Whilst a lot of focus this year will rightly go on existing customers, we should not forget that those not yet engaged with investments also need to be considered. It’s important that these myths are challenged, and the wealth management industry needs to do more to engage with customers. As an industry we should all be confident to extoll the benefits of financial advice and regulated investment products. There also needs to be a recognition that there are barriers to reaching a wider audience, the language used is still difficult to comprehend, the journeys being designed remain too complex, and whilst there has been progress made, there is still a lot of room for improvement when we think about interaction with the end consumer. Those closest to the customer, usually advisers, are not heard enough, and the ways and means those interactions take place are often self-serving to the investment provider and their needs, rather than to the customer.
Which leads us on to Consumer Duty, and the need for investment providers to consider these questions when they are looking at how best to deliver more effective product, services and communications to their customers. It will be natural for the focus to be on the July deadline, but Consumer Duty will demand a longer term view to be considered alongside the immediate priorities. There is a big opportunity to engage with a new generation of investors, and financial advisers looking to take advantage of opportunities technology opens up, such as hyper-personalisation that can be accessed through micro-services and a more focussed view on data.
Consumer Duty opens up challenges on multiple fronts, whether that is within governance, culture or product lifecycle management. One of those challenges will be data. As wealth management follows other industries to focus on data. Providers will need to become more adept at using that data effectively.

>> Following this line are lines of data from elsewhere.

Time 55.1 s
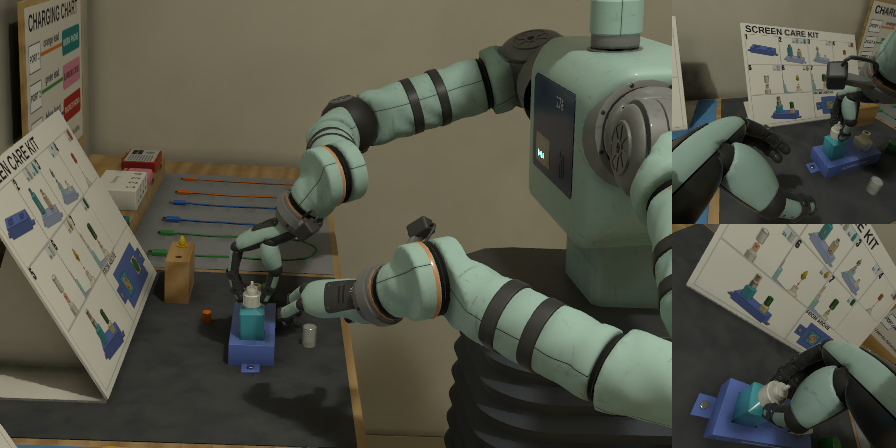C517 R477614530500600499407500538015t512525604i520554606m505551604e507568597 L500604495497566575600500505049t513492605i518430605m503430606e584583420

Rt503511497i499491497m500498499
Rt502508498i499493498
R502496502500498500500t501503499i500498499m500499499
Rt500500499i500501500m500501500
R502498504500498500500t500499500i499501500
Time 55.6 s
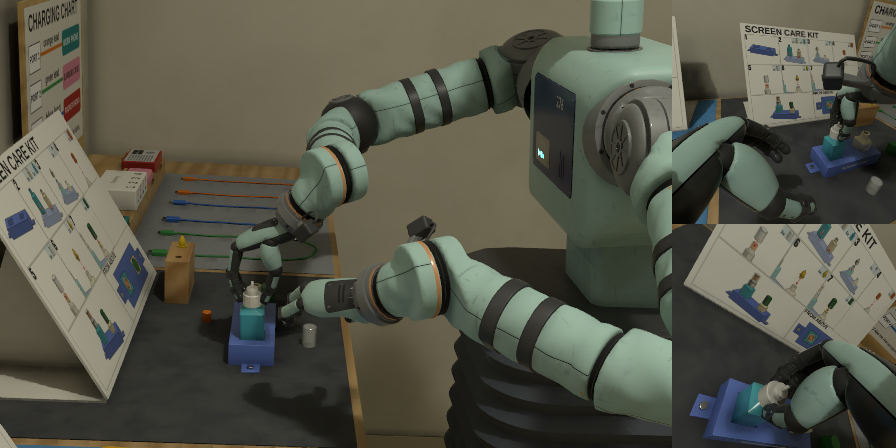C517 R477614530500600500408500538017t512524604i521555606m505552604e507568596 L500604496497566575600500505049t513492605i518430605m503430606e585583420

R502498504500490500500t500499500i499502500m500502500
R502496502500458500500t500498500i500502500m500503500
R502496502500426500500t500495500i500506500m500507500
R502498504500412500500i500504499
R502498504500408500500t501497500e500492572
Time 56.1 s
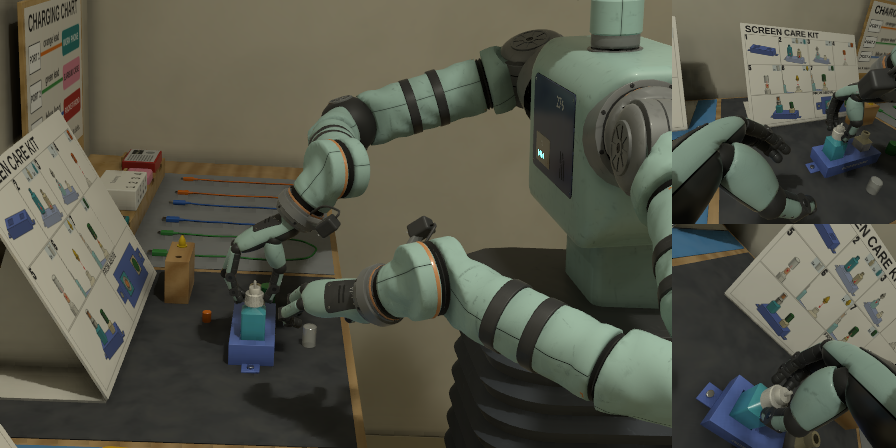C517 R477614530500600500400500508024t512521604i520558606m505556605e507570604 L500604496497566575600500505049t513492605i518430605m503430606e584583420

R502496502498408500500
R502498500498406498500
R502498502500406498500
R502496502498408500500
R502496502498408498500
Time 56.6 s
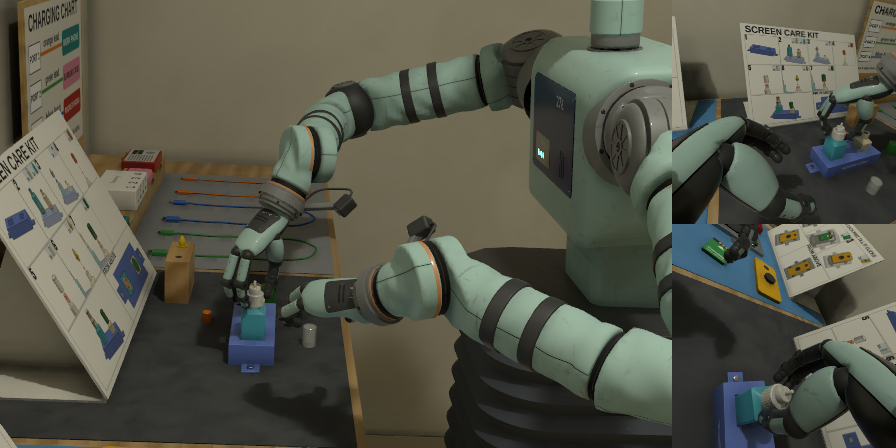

A faster pace of innovation is rapidly approaching, where customers will have far more power to define the data that is important to them. Customer communication has slowly crept forward from a paper template to a digital template whilst keeping the content roughly the same, but those communications over the next few years will become far more personalised. Communications becoming a more two-way conversation which is based on what providers know about who the customer is, what they want to achieve and what their risk appetite might be. It should become far easier for providers to identify who and when customers would benefit from some level of interaction, whether that help is assistance, or being pointed to a level of advice. Moreover, this would also give a better view of potential vulnerabilities, or where a different level of service, or a different product would be of value. We will have to see the relative success and take up rate for new initiatives like Pensions Dashboard, but we may start to see a shifting demand for more accessible data that gives customers a more holistic, multi-channel service.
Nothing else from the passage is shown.